President Donald Trump loves a deal, but Most Favored Nation drug pricing isn’t a good one for anyone.
In May 2025, the White House announced a ‘Most Favored Nation’ approach for setting prescription drug prices. The order aims to align U.S. prices with those paid in peer countries and directs federal agencies to pursue both voluntary and regulatory steps to make it happen. The administration’s fact sheet presents this as an end to foreign free riding and delivering the best deal to Americans. We all know President Donald Trump loves selling “a deal,” and while the framing is appealing, it could all go very wrong for patients in the healthcare system.
HHS has since outlined MFN pricing targets that would pull U.S. list prices toward the likes of Denmark, Canada and Australia, disregarding that these nations have socialized medicine systems, much smaller populations and prescription drug patient pools. None of these countries have anywhere near the breadth of R&D innovation that the U.S. is known for, either.
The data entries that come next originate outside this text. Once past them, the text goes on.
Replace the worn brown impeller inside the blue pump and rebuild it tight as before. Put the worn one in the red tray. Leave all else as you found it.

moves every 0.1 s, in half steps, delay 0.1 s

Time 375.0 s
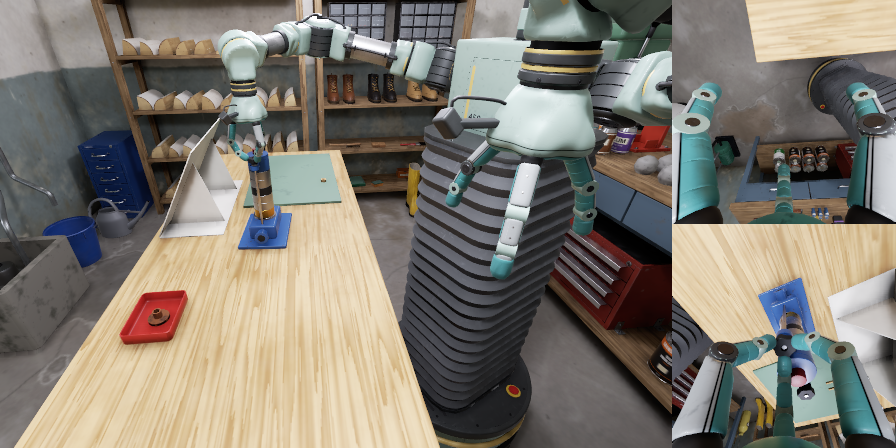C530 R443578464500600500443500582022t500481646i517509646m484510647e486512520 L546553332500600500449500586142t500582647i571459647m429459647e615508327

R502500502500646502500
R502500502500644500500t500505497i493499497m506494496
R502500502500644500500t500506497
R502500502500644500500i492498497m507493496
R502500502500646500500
Besides putting new pressure on corporate balance sheets, Most Favored Nation drug pricing would inevitably alter what gets invented and where new medicines get launched. Innovation responds to expected returns, so when governments cap prices, the expected revenue takes a plunge, and investment holds onto its limited capital.
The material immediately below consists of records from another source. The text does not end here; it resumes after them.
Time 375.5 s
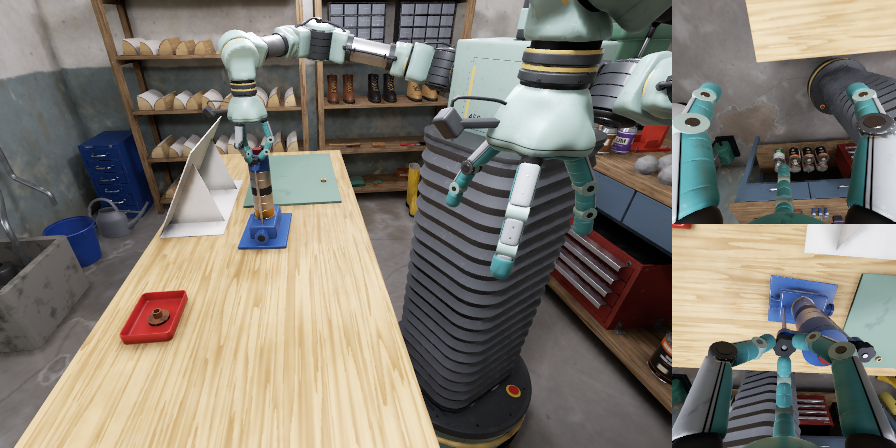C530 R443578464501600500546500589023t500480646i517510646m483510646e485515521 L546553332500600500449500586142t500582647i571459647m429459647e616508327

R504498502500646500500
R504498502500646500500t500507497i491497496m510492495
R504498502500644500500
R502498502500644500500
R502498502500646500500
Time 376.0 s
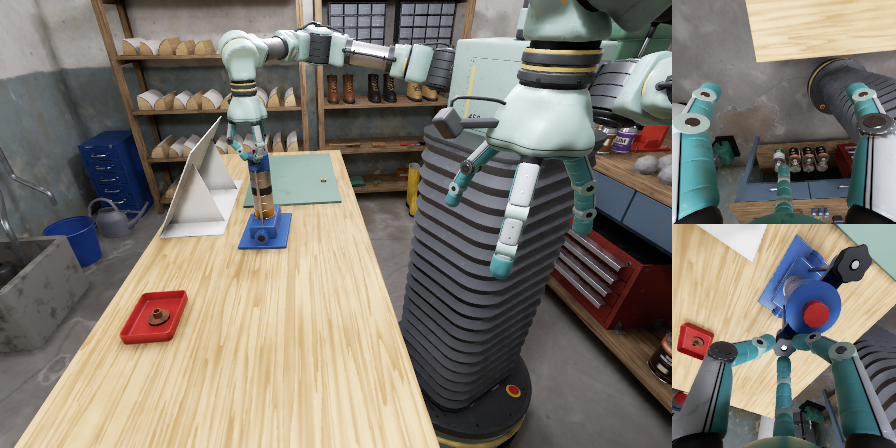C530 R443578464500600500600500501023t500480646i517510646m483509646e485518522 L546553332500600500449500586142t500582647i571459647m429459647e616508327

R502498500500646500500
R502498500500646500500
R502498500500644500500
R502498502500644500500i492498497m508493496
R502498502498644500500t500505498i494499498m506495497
It’s not a mystery as to whether tighter price controls reduce the number of drug launches and lengthen delays. Patricia Danzon and Wharton School colleagues have documented how countries with suppressed price points and smaller markets experience worse outcomes on quality and quantity. Prices are artificially made lower, but to what end?
What makes American medicine so powerful and sought after is the wider realm of the possible. Recent modeling by University of Chicago researchers confirms yet again that broad U.S. price controls would reduce R&D investment and result in significantly fewer future approvals. The Congressional Budget Office reached the same conclusion.
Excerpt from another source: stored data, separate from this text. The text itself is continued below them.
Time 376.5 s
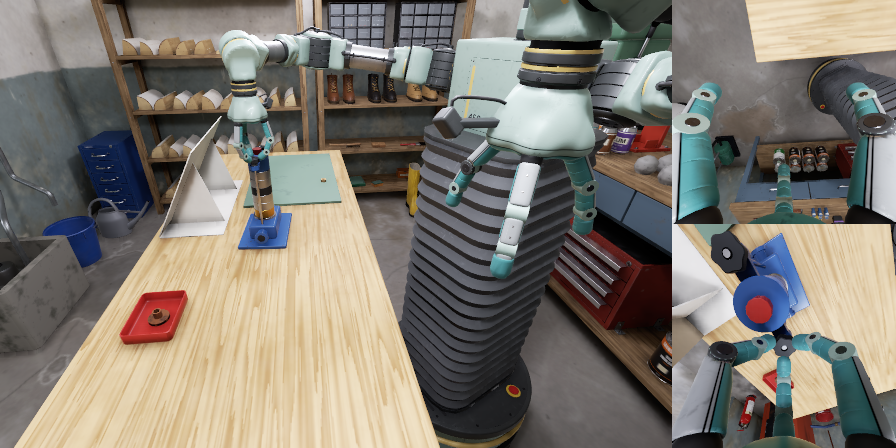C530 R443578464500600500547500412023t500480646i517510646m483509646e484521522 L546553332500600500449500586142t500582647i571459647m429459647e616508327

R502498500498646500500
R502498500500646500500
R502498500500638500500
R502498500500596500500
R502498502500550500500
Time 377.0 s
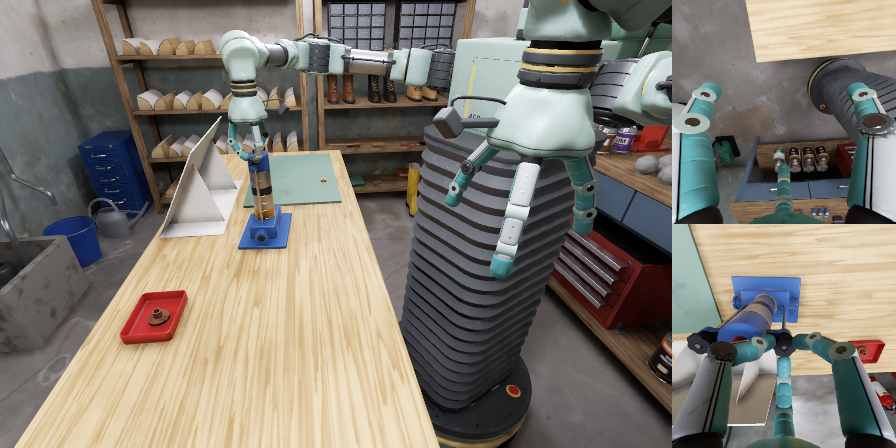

Critics of economic reality will point to tragic deaths when patients can’t afford certain drugs, but they ignore the life and death “opportunity costs” of medical breakthroughs never being realized.
This matters because the United States remains the global engine of new therapies. The FDA cleared 50 novel drugs in 2024, including first-in-class treatments that went through long and costly development cycles. Patients benefit when the world’s leading launch market incentivizes investment, and suffer when politics corrupts pricing.
European data show long and uneven waits for reimbursement after approval, with many innovative medicines unavailable or restricted years after they’re authorized. Americans should consider this fact with great caution.
There is also a misdiagnosis of the problem happening. A significant share of what patients pay is driven by intermediaries that thrive on the spread between the list and net prices. The Federal Trade Commission’s 2024 interim report and a 2025 follow-up describe how dominant pharmacy benefit managers (PBMs) inflate costs, steer patients, and block lower-cost competitors from the market. If policymakers want immediate relief at the counter, it’s an easier target with quicker payoff for patients.
After cracking down on PBMs, the U.S. could employ outcomes-based contracts to pay for value rather than volume on drugs. The CBO has outlined several of these options and their trade-offs without resorting to blunt force price caps that spook investors. A group of 18 senators has asked the Office of the U.S. Trade Representative to exercise pressure on America’s trade partners in order to have them pay their fair share for drugs and drug development. This is a better and more innovation-friendly way to bring drug prices down stateside than just racing to the bottom.
Even manufacturers are exploring ways to eliminate middlemen and deliver lower prices without compromising R&D. The prospect of direct-to-consumer sales for some medicines is one such idea that now gets openly discussed by major firms in response to MFN pressure. That is a debate well worth having on its own merits.
Policymakers tend to live in the realm of short-term thinking based on election cycles, but we need them to find a balance between the immediate pressures of sticker shock and incentivizing the next generation of therapies. MFN pricing accomplishes none of this. Congress should keep its distance on codifying these proposals into law.